If we wanted, we could have the wrappers be overridden statically rather than being injected, in the style of ConvertibleTimestamp::setFakeTime(). That would avoid having to inject them in each class.

@Simetrical Disabling access for the case of "doesn't depend on FS" seems useful, and could perhaps be mimicked with a vfsStream mock that has deleted the file it would read and/or give it a read-only empty dir.

But the general use case of asserting specific FS access seems to me like an implementation detail that doesn't belong in unit tests. It might sound odd, but I don't think it's part of the contract for a caching class to.. cache something. We often have NullThing/EmptyThing implementations that still fulfil the contract. Especially in the realm of Memcached, I've sometimes found bugs by giving a piece of code EmptyBagOStuff and finding code that wrongly assumed a server is always available to store something (T203786, T208934) or to otherwise assume values remain at least between two nearby moments in time.

This is getting rather specific about LC, but I'd say if you modified a source file, and LC picks it up, it ignored the cache (or had none). If you modified the source file, and it didn't pick it up, you know it decided to use a cache.
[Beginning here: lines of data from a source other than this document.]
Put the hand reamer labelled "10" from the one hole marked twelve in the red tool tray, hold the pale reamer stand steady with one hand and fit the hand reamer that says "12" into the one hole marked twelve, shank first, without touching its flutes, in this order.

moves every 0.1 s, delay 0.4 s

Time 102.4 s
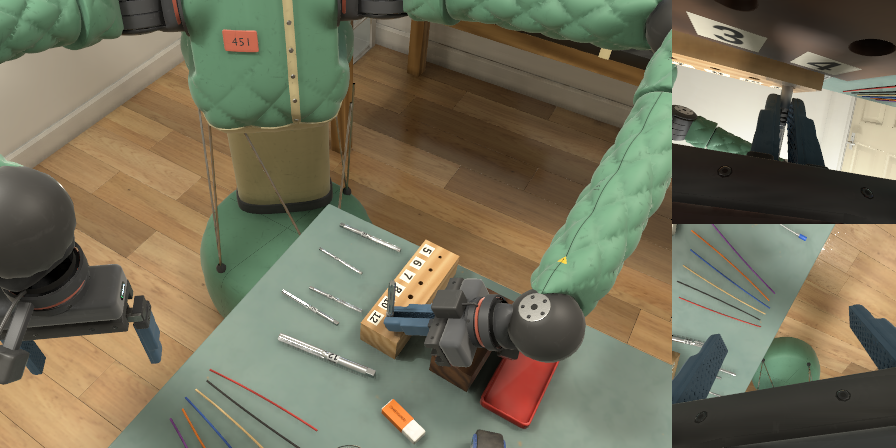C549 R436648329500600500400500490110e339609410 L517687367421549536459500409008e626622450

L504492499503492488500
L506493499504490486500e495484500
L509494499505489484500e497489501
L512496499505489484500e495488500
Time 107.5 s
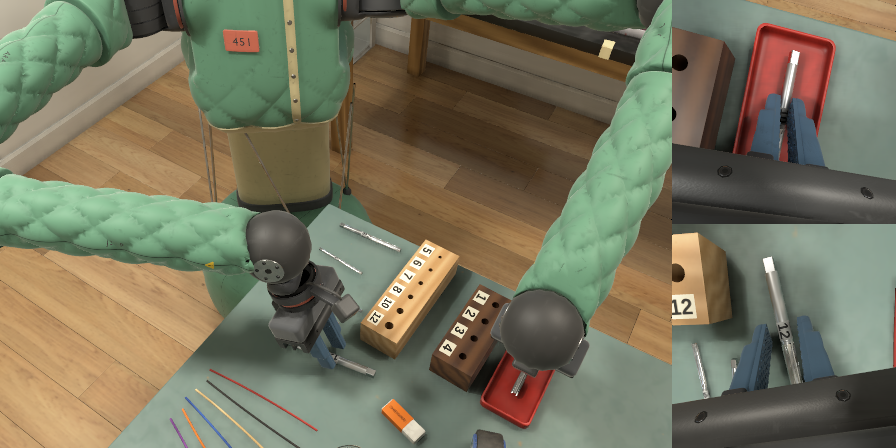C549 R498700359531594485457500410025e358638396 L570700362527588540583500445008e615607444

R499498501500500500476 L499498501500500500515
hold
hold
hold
Those kinds of observable details are what I tend to test.

For the general case of preventing some methods from being called, or stubbing their dependency on an out-of-test dependency (such as HTTP, DNS, or indeed the file system) - it is indeed common to allow stubbing those out by creating a one-line method for them. That is how we've usually done that in MediaWiki as far as I know. And it's a nice general method that works for things beyond filesystem as well.
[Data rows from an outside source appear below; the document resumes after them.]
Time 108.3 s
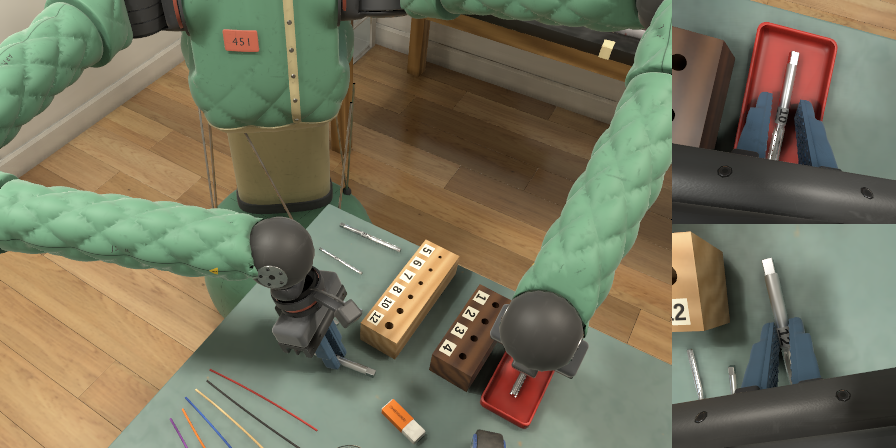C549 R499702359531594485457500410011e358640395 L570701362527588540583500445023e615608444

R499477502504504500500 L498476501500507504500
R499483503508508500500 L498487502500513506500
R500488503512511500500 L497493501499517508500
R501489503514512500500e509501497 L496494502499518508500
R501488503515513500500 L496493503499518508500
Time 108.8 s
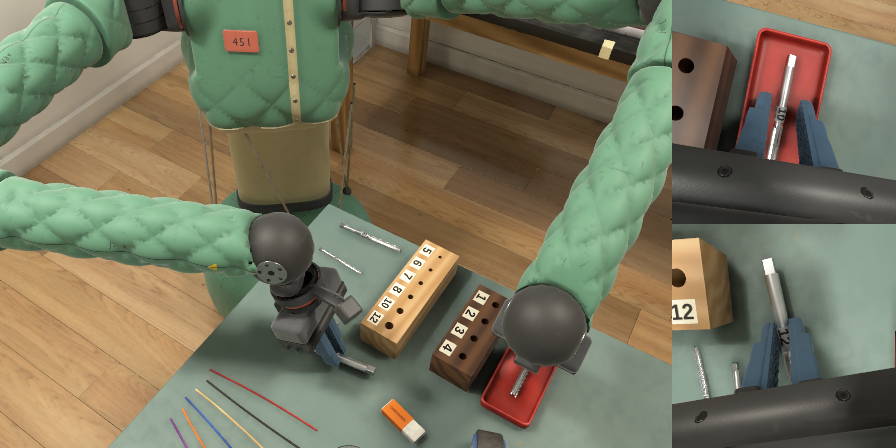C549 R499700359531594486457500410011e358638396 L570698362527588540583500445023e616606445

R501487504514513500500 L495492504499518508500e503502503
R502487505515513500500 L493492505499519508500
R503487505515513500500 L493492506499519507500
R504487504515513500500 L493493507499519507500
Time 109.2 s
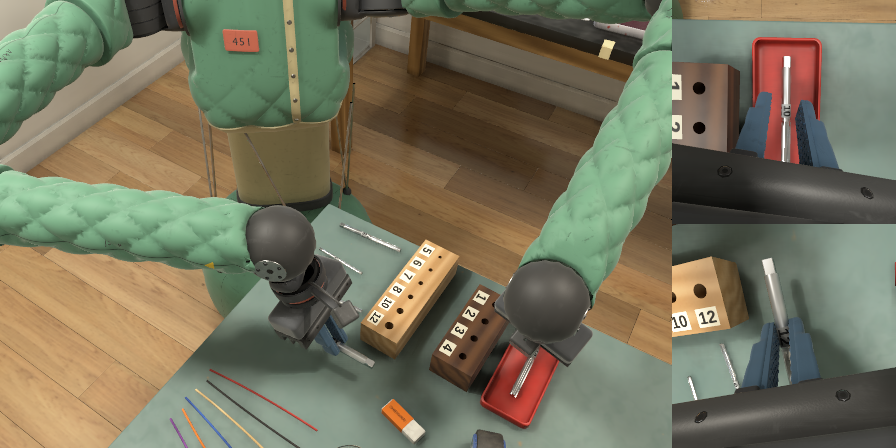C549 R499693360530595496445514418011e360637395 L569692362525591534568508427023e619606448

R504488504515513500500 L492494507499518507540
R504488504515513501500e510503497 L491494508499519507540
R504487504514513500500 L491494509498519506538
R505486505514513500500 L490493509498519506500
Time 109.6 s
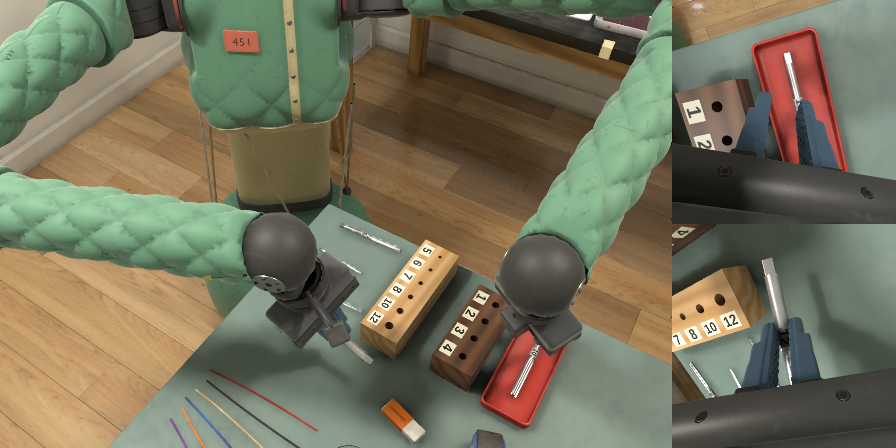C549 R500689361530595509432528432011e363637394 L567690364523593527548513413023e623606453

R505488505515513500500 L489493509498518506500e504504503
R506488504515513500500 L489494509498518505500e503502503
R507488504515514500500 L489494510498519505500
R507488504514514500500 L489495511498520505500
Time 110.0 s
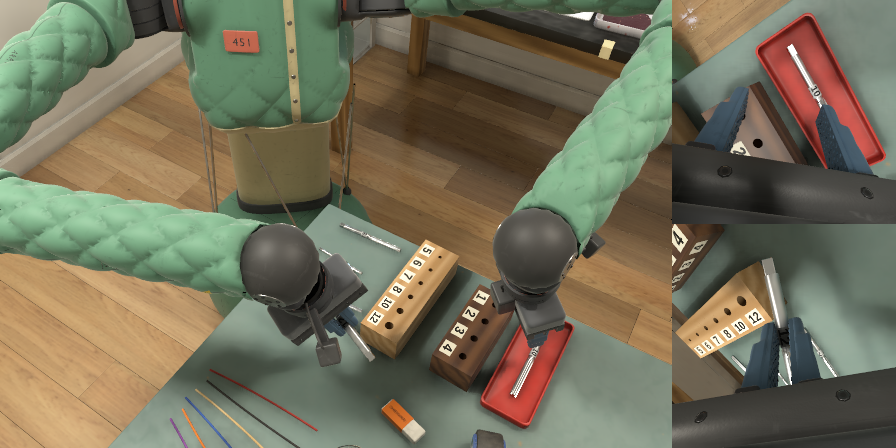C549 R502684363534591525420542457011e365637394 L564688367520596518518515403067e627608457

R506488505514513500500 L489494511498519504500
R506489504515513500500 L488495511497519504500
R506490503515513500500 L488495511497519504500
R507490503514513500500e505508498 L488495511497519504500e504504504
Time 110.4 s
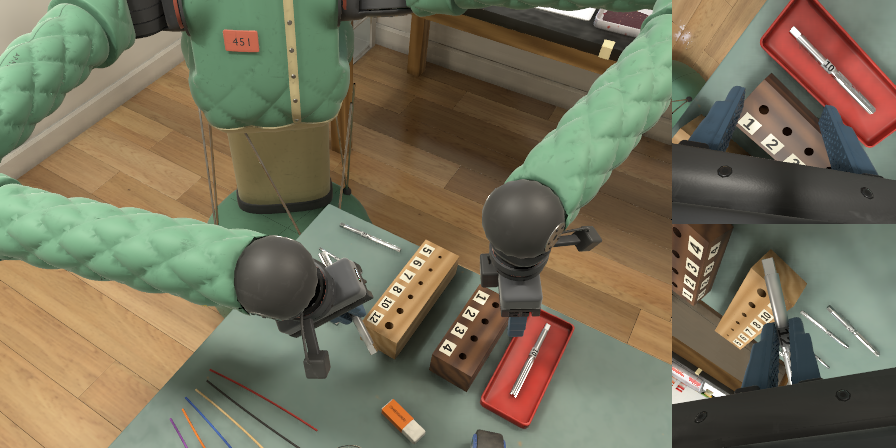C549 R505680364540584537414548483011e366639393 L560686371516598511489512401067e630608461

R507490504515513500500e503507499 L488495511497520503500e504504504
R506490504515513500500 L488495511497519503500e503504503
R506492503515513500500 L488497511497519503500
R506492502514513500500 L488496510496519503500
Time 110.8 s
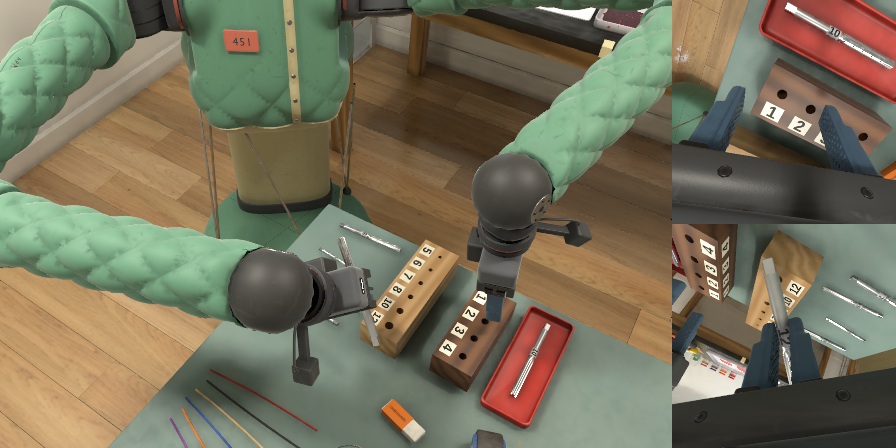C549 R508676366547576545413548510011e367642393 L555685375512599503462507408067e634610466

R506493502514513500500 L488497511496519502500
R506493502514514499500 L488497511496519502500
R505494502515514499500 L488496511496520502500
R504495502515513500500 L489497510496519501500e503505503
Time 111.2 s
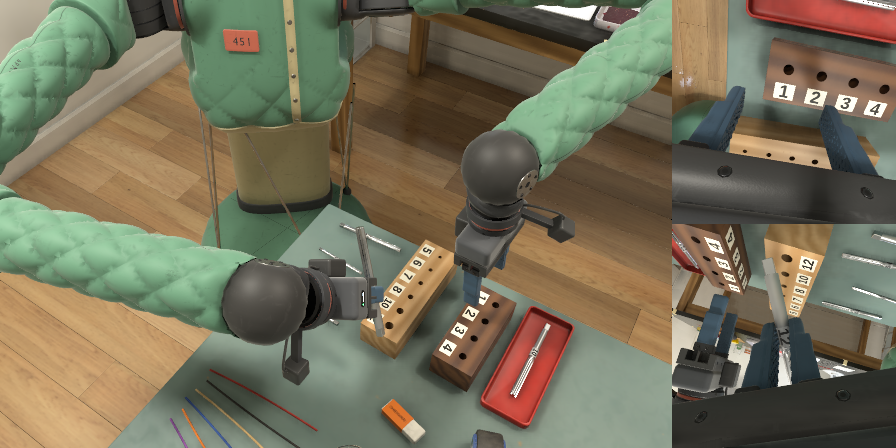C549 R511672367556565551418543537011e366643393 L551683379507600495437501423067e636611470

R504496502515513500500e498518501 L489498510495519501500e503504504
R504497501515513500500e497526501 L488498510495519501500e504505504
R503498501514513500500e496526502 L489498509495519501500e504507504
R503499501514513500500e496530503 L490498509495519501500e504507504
It is not part of the contract of a cache to cache something, insofar as caches by definition are for things that can be regenerated, and therefore are not designed to guarantee persistency.

However, it is part of MediaWiki performance requirements that caches are being used properly, and that should be tested. If something is supposed to be serving everything from cache and is instead hitting the filesystem every time because a refactor introduced a logic error, that is a bug and tests should catch it.
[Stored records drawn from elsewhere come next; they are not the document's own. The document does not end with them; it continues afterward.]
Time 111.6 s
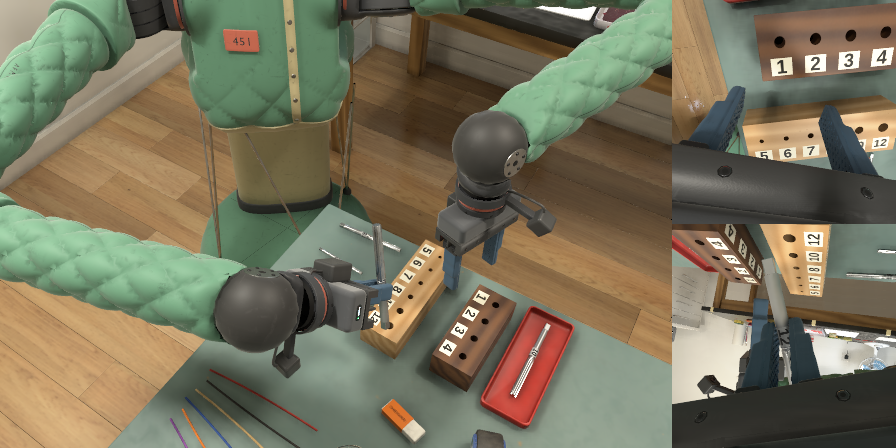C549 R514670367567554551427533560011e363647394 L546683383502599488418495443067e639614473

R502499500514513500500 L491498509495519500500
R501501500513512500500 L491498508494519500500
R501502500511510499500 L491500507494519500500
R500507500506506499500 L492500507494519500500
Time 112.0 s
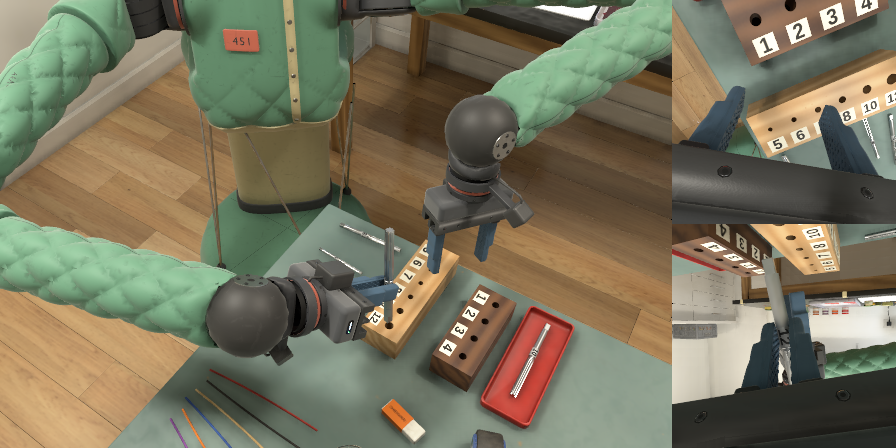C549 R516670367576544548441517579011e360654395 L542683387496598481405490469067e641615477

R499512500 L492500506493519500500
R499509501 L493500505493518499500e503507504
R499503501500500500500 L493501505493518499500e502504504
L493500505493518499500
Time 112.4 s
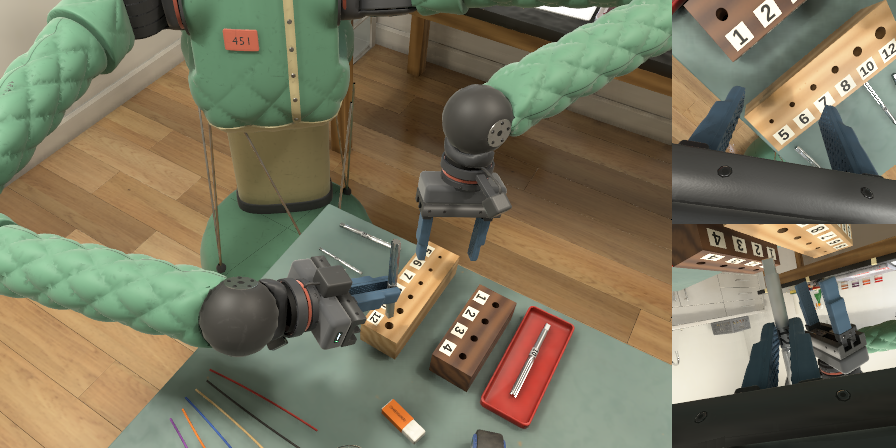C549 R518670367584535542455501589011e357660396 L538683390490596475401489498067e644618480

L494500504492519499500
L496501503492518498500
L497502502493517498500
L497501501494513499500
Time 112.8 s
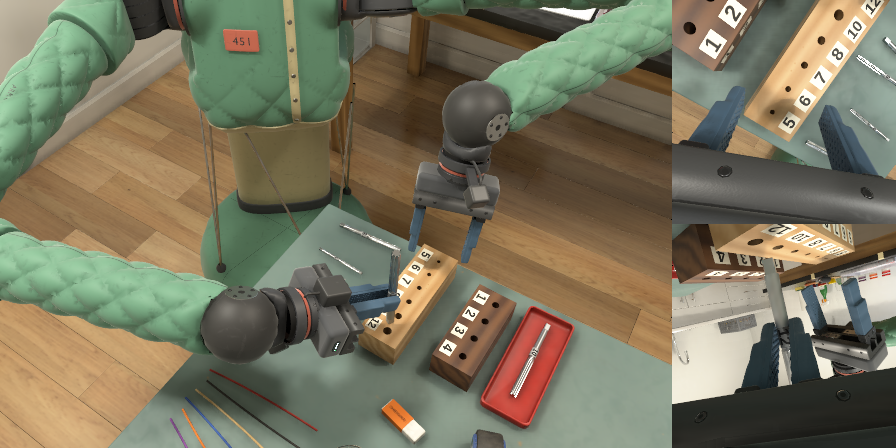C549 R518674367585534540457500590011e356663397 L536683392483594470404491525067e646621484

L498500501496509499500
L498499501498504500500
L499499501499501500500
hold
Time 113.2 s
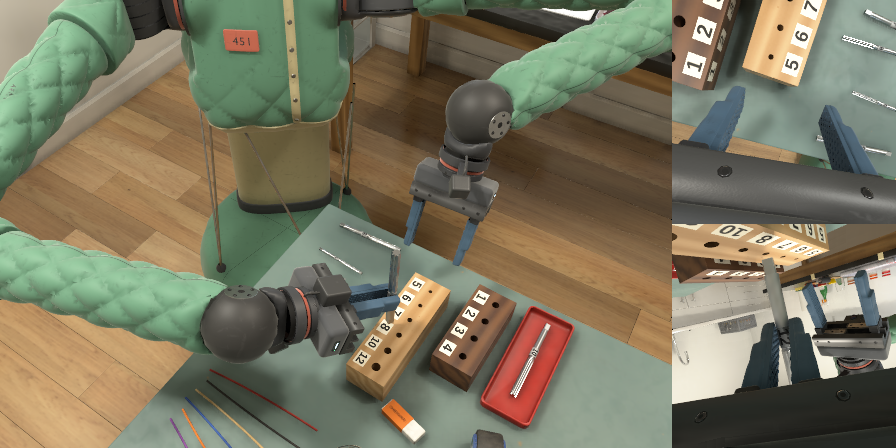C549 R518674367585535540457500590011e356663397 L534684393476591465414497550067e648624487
The fact that the cache may sometimes not return a value does not mean that we don't need to test that the user of the cache is behaving correctly when the cache does return a value. The test of the class that uses the cache should supply a mock cache that does return a usable value, and test that the class doesn't still do the expensive work the cache is supposed to avert.

If the consensus is that this should be done via a one-line method to allow test stubbing, then I'm okay with that. If enough tests have these one-line methods that it's worth refactoring them to use a common method, I'll bring this up again.